|ANN||artificial neural network|
|IoT||internet of things|
Tool used in the plugged part of the MyComputerbrain activity
This image shows the view in the MyComputerbrain application for the level 1 differentiation of the activity. On the right, we see four actions that our home automation system can execute. It can turn the lights on or off, and the fan on or off.
The left-hand side of the image depicts an artificial neural network (ANN), described here as the ‘input pattern’. The boxes in the input, hidden and output layers are called ‘perceptrons’. These can be likened to neurons in the brain. Within the input pattern, we see all the words that the ANN is able to understand. The three black boxes, ‘switch’, ‘light’ and ‘on’, represent one set of training data. You can drag the slider above the ‘input pattern’ label to see all training data.

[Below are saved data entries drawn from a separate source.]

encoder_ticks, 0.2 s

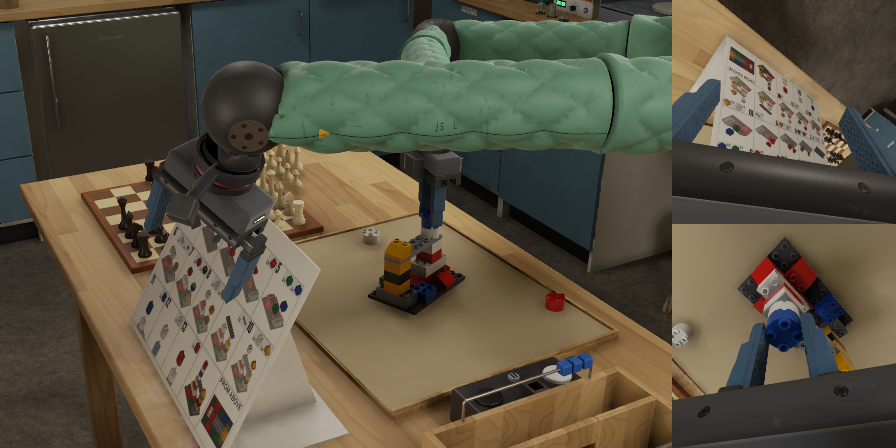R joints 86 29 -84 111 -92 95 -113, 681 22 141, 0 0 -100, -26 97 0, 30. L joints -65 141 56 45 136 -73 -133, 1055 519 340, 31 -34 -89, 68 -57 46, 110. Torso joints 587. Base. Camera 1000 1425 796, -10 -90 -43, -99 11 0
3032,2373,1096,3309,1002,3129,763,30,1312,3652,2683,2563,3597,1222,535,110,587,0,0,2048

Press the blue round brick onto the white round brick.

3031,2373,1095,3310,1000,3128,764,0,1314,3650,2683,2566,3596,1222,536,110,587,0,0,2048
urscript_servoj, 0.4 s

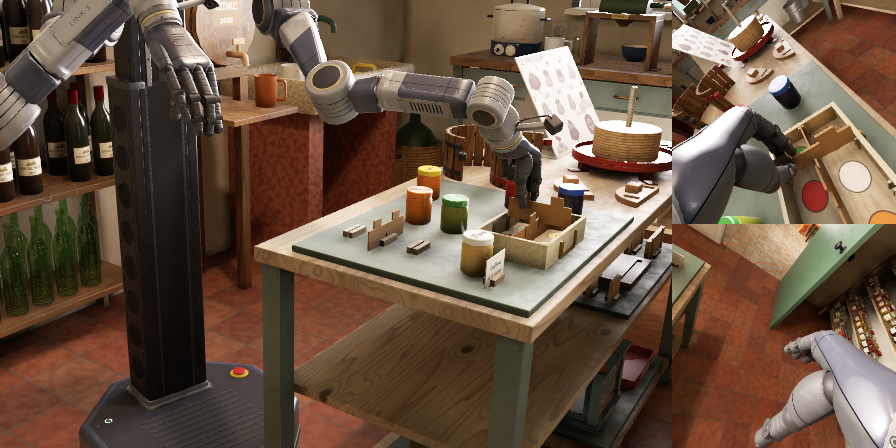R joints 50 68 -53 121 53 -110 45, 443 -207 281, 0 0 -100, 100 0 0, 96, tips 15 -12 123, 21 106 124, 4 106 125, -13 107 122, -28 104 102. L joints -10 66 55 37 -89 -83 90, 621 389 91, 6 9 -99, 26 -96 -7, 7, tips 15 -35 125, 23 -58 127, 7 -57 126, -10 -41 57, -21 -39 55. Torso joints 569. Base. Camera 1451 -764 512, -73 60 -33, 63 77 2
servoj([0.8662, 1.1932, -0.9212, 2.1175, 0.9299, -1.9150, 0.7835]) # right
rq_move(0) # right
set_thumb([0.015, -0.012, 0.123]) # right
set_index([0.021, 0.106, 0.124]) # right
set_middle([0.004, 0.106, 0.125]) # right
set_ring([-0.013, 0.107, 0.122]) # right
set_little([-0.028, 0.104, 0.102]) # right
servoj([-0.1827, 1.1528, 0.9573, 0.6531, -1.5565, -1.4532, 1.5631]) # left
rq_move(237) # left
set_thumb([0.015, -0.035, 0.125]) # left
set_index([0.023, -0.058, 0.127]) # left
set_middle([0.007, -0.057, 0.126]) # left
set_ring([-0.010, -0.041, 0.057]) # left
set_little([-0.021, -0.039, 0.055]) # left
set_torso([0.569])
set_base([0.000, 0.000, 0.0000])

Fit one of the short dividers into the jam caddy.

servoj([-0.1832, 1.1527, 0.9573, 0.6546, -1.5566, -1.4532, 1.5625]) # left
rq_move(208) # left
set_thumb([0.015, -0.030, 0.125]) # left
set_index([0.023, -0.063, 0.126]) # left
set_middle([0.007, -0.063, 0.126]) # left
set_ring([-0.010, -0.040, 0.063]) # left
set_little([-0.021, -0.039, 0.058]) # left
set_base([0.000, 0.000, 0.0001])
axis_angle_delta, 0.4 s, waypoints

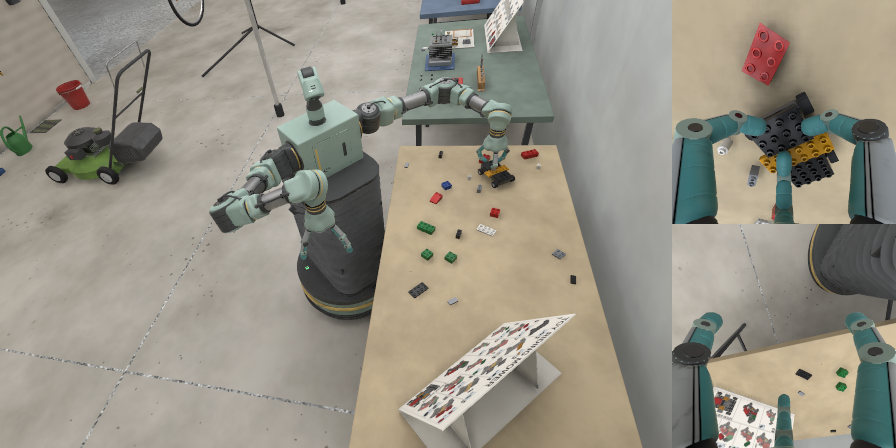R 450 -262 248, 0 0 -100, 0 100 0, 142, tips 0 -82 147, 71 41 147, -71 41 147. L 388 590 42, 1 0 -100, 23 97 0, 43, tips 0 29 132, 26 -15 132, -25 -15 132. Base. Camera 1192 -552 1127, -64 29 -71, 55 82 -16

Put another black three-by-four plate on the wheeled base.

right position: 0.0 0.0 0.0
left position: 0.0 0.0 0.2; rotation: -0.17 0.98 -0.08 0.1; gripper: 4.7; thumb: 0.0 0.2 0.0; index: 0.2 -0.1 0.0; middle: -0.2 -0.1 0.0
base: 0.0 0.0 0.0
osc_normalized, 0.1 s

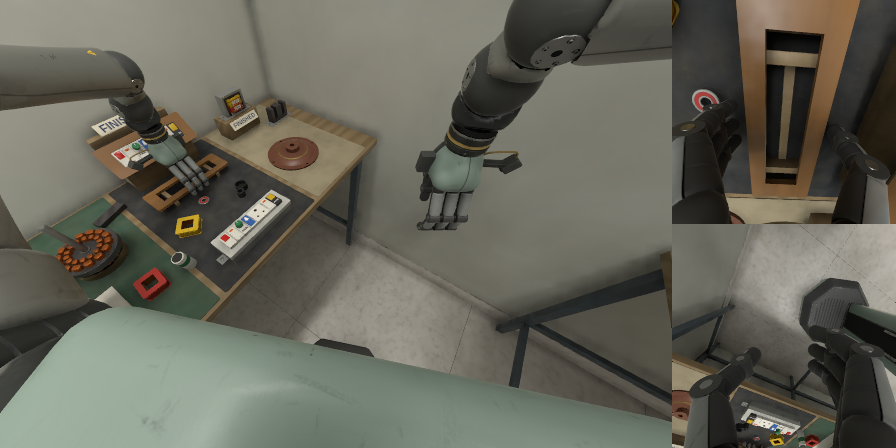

Discuss the internet of things (IoT), which has made it possible to automate many processes we undertake in our daily lives. Now with the emergence of AI and the opportunities for voice commands, another level of automation is possible.
In pairs, ask students to sketch the floor plan of a typical house, and draw and label five ways that they could make the home a ‘smart home’ through automation. As a class, have the students share the different ideas. Which of them require AI? Which require sensors? How would digital and electrical systems interact with each other?
Discuss home automation:
Explain that computers can be programmed to be intelligent or, at least, smart. Ask the class if they think a computer could understand the meaning of something they say or write. How would it do that? At this point, students might mention their use of Siri, Alexa or similar technologies.
This step relates to the main components of common digital systems and how they may connect in the context of home automation.
Input, decision-making and output, in the context of a home automation system, are highly suitable for covering a range of content descriptors in the Australian Curriculum: Digital Technologies. Consider flow charts or any other form of diagram to conceptually explore sequences, branching and iterations.
The purpose of this step is not to write any code, but to explore and visualise possible steps and actions that might occur in a home automation system. This step also provides an opportunity to discuss scientific ideas about electrical systems and how they can be controlled by a digital system.
The plugged activity explores input and decision-making, as discussed in Step 3 above. For the output step separate activities can be undertaken with Arduino, Raspberry Pi, or BBC micro:bit. These activities demonstrate how code drives actuators.
This plugged activity allows students to interact with an AI application to recognise written commands and make meaningful decisions, such as turning the lights on or off. No coding is required by the teacher or students. Students can use a total of 12 expressions, including single words and whole sentences, to train the AI.
The underlying AI runs locally in the browser, so it’s learning speed only depends on the speed of the local processor, rather than internet speed. For example, the training process will take approximately 30 seconds on a 2012 laptop.
To increase the speed of the learning process, the lines representing the synapses can be hidden by clicking on 'Hide wires' in the menu.
To see the colour changes of the lines representing the synapses, drag the slider to the left.
Note, however, that this will slow the learning process.
The activity has been levelled to enable differentiation.
Students investigate the control required to switch lights and fans on or off. The training data for the ANN has already been provided and cannot be changed by the students. The experiment is available here.
Students are given the freedom to decide on four different outputs and to develop the training data. Students develop data sets and enter them into a table. Sample training data is provided for inspiration. The experiment is available here.
On level 2, the experiment has a special feature, which is that the ANN is constructed in real time while students enter the training data. This is intended to help students understand how the input data influences the topology of the ANN. It is an opportunity for the teacher to discuss data input, and more general human sensory perception with students.
Note: The student input is not stored. When the browser window is reloaded, the experiment is reset.
The function depicted above is a Sigmoid-function: f(x)= 1 / (1 + e^(-x)). During the learning process, the ANN also uses the following derivative of the Sigmoid function: df(x)/dx = f(x) * (1 - f(x)).
To learn more about ANNs, explore the other experiments in this course at https://mycomputerbrain.net/php/courses/ai.php. The first experiment is free and provides a good introduction to ANNs.
AI is the ability of machines to mimic human capabilities in a way that we would consider 'smart'.
Machine learning (ML) is an application of AI. With ML, we give the machine lots of examples of data, demonstrating what we would like it to do so that it can figure out how to achieve a goal on its own. The machine learns and adapts its strategy to achieve this goal.
In our example, we are feeding the machine with words. The more varied data we provide, the more likely the AI system will correctly classify the input as the appropriate output. In ML, the system will provide a confidence value. In this case, it is a decimal value between 0 and 1, and the output box is coloured white, shades of grey or black. The confidence value provides us with an indication of how sure the AI is of its classification.
This lesson focuses on the concept of classification. Classification is a learning technique used to group data based on attributes or features.